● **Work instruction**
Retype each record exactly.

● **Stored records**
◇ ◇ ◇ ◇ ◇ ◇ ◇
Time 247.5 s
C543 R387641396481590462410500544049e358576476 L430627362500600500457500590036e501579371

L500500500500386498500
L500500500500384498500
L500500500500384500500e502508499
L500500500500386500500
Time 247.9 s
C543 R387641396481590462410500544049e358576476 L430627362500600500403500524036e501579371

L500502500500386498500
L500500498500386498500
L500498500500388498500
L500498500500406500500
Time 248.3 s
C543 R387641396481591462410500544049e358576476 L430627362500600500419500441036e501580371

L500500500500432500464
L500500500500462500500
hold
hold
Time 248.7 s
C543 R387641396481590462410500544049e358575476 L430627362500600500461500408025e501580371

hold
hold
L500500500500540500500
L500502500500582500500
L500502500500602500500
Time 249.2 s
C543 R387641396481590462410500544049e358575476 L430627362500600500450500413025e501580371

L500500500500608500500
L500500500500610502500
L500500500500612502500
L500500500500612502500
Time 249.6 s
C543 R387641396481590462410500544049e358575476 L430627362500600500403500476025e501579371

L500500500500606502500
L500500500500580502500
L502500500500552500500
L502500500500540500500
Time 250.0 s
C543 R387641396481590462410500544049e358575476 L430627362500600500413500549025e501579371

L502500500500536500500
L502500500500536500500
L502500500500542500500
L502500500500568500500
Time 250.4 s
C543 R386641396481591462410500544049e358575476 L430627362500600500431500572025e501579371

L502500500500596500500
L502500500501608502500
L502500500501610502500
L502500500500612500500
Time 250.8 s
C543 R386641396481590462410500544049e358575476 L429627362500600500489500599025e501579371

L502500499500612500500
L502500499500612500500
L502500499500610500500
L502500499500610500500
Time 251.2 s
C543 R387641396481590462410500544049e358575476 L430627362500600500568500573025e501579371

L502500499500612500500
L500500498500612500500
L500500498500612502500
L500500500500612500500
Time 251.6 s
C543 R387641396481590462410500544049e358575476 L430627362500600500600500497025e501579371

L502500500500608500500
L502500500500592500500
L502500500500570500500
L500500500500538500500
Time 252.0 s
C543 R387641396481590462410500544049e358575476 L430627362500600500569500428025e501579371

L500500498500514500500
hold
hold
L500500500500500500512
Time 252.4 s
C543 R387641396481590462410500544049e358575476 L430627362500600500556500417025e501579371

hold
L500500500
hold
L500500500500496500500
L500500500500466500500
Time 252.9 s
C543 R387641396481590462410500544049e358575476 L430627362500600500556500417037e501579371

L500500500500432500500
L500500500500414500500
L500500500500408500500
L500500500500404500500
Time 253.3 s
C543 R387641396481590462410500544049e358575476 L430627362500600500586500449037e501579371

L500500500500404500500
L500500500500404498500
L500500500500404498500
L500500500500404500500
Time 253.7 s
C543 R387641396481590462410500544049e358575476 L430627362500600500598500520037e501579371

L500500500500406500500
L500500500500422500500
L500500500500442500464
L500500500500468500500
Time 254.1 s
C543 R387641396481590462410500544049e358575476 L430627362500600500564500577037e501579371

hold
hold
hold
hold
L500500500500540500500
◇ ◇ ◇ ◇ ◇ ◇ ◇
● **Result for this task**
Time 247.5 s
C543 R387641396481590462410500544049e358576476 L430627362500600500457500590036e501579371

L500500500500386498500
L500500500500384498500
L500500500500384500500e502508499
L500500500500386500500
Time 247.9 s
C543 R387641396481590462410500544049e358576476 L430627362500600500403500524036e501579371

L500502500500386498500
L500500498500386498500
L500498500500388498500
L500498500500406500500
Time 248.3 s
C543 R387641396481591462410500544049e358576476 L430627362500600500419500441036e501580371

L500500500500432500464
L500500500500462500500
hold
hold
Time 248.7 s
C543 R387641396481590462410500544049e358575476 L430627362500600500461500408025e501580371

hold
hold
L500500500500540500500
L500502500500582500500
L500502500500602500500
Time 249.2 s
C543 R387641396481590462410500544049e358575476 L430627362500600500450500413025e501580371

L500500500500608500500
L500500500500610502500
L500500500500612502500
L500500500500612502500
Time 249.6 s
C543 R387641396481590462410500544049e358575476 L430627362500600500403500476025e501579371

L500500500500606502500
L500500500500580502500
L502500500500552500500
L502500500500540500500
Time 250.0 s
C543 R387641396481590462410500544049e358575476 L430627362500600500413500549025e501579371

L502500500500536500500
L502500500500536500500
L502500500500542500500
L502500500500568500500
Time 250.4 s
C543 R386641396481591462410500544049e358575476 L430627362500600500431500572025e501579371

L502500500500596500500
L502500500501608502500
L502500500501610502500
L502500500500612500500
Time 250.8 s
C543 R386641396481590462410500544049e358575476 L429627362500600500489500599025e501579371

L502500499500612500500
L502500499500612500500
L502500499500610500500
L502500499500610500500
Time 251.2 s
C543 R387641396481590462410500544049e358575476 L430627362500600500568500573025e501579371

L502500499500612500500
L500500498500612500500
L500500498500612502500
L500500500500612500500
Time 251.6 s
C543 R387641396481590462410500544049e358575476 L430627362500600500600500497025e501579371

L502500500500608500500
L502500500500592500500
L502500500500570500500
L500500500500538500500
Time 252.0 s
C543 R387641396481590462410500544049e358575476 L430627362500600500569500428025e501579371

L500500498500514500500
hold
hold
L500500500500500500512
Time 252.4 s
C543 R387641396481590462410500544049e358575476 L430627362500600500556500417025e501579371

hold
L500500500
hold
L500500500500496500500
L500500500500466500500
Time 252.9 s
C543 R387641396481590462410500544049e358575476 L430627362500600500556500417037e501579371

L500500500500432500500
L500500500500414500500
L500500500500408500500
L500500500500404500500
Time 253.3 s
C543 R387641396481590462410500544049e358575476 L430627362500600500586500449037e501579371

L500500500500404500500
L500500500500404498500
L500500500500404498500
L500500500500404500500
Time 253.7 s
C543 R387641396481590462410500544049e358575476 L430627362500600500598500520037e501579371

L500500500500406500500
L500500500500422500500
L500500500500442500464
L500500500500468500500
Time 254.1 s
C543 R387641396481590462410500544049e358575476 L430627362500600500564500577037e501579371

hold
hold
hold
hold
L500500500500540500500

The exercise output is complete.